RWKV-UNet: Improving UNet with Long-Range Cooperation for Effective Medical Image Segmentation
Juntao Jiang, Jiangning Zhang, Weixuan Liu, Muxuan Gao, Xiaobin Hu, Zhucun Xue, Yong Liu, Shuicheng Yan
TL;DR
RWKV-UNet addresses the challenge of capturing long-range dependencies in medical image segmentation without incurring the high costs of full self-attention. It integrates the Receptance Weighted Key Value (RWKV) mechanism into a U-Net via Global-Local Spatial Perception (GLSP) blocks and Cross-Channel Mix (CCM) skip connections, pairing a robust encoder with a large-kernel decoder. The approach includes pre-trained encoders and scalable variants (Enc-T/S/B; RWKV-UNet-S/T) to balance accuracy and efficiency, and demonstrates state-of-the-art performance across 11 diverse medical imaging datasets. While highly effective in 2D segmentation, future work will extend to 3D volumes and ultra-lightweight RWKV configurations for broader clinical applicability.
Abstract
In recent years, significant advancements have been made in deep learning for medical image segmentation, particularly with convolutional neural networks (CNNs) and transformer models. However, CNNs face limitations in capturing long-range dependencies, while transformers suffer from high computational complexity. To address this, we propose RWKV-UNet, a novel model that integrates the RWKV (Receptance Weighted Key Value) structure into the U-Net architecture. This integration enhances the model's ability to capture long-range dependencies and to improve contextual understanding, which is crucial for accurate medical image segmentation. We build a strong encoder with developed Global-Local Spatial Perception (GLSP) blocks combining CNNs and RWKVs.

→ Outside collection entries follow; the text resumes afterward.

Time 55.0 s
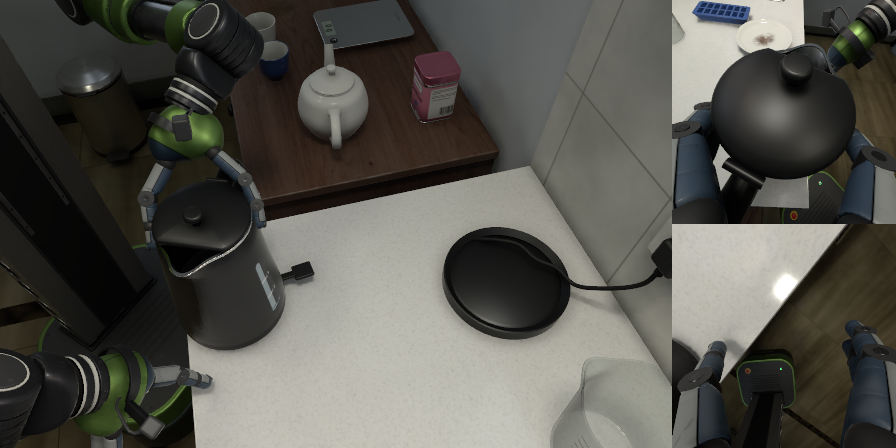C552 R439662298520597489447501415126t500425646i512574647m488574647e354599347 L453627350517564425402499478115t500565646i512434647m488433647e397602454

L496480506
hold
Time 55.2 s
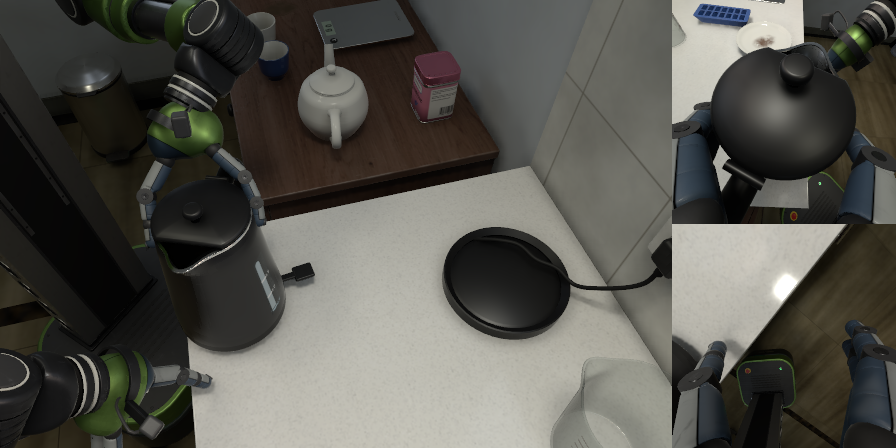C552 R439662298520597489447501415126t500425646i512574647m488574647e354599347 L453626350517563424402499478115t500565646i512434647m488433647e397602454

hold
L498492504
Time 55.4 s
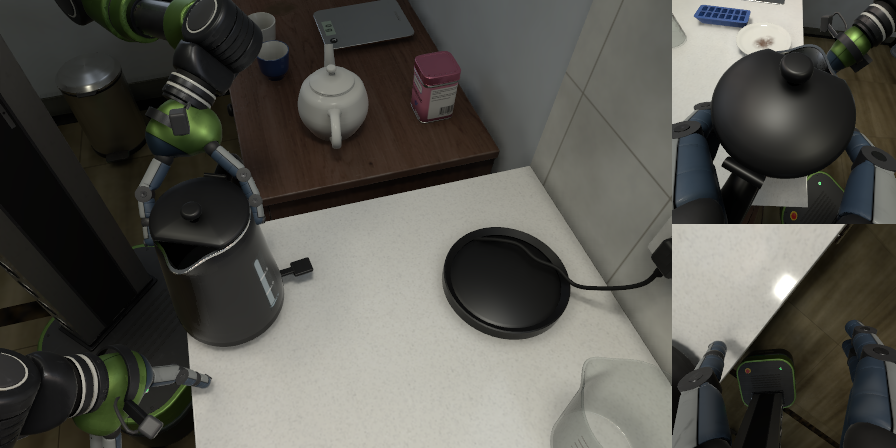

We also propose a Cross-Channel Mix (CCM) module to improve skip connections with multi-scale feature fusion, achieving global channel information integration. Experiments on 11 benchmark datasets show that the RWKV-UNet achieves state-of-the-art performance on various types of medical image segmentation tasks. Additionally, smaller variants, RWKV-UNet-S and RWKV-UNet-T, balance accuracy and computational efficiency, making them suitable for broader clinical applications.